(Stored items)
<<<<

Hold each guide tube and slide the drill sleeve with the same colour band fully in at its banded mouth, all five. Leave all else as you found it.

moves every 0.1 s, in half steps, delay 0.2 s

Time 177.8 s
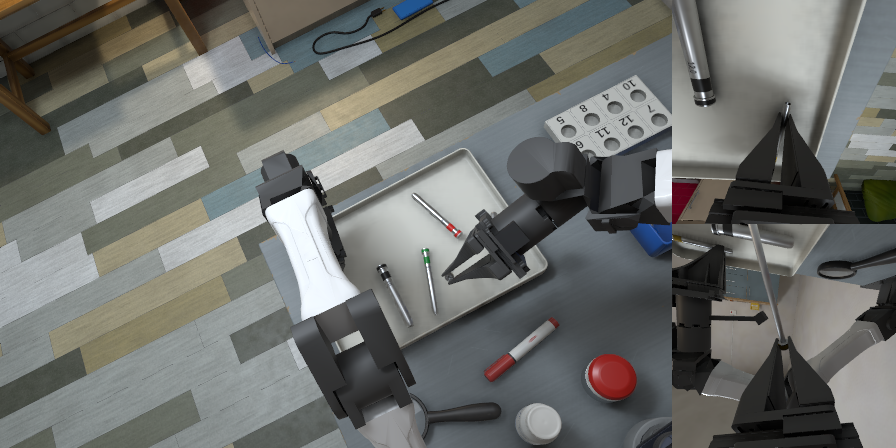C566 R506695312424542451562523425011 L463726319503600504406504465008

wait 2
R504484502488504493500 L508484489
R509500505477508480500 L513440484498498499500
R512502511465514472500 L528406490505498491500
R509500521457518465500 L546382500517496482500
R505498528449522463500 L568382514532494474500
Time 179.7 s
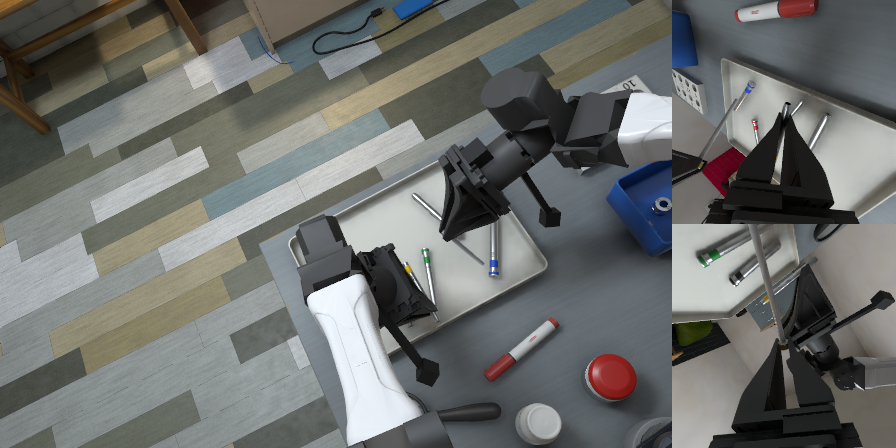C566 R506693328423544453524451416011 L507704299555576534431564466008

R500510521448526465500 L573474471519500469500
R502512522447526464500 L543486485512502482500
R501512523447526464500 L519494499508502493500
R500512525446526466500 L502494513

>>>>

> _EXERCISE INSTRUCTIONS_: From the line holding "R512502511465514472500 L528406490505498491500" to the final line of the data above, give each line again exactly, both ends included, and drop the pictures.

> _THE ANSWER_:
R512502511465514472500 L528406490505498491500
R509500521457518465500 L546382500517496482500
R505498528449522463500 L568382514532494474500
Time 179.7 s
C566 R506693328423544453524451416011 L507704299555576534431564466008

R500510521448526465500 L573474471519500469500
R502512522447526464500 L543486485512502482500
R501512523447526464500 L519494499508502493500
R500512525446526466500 L502494513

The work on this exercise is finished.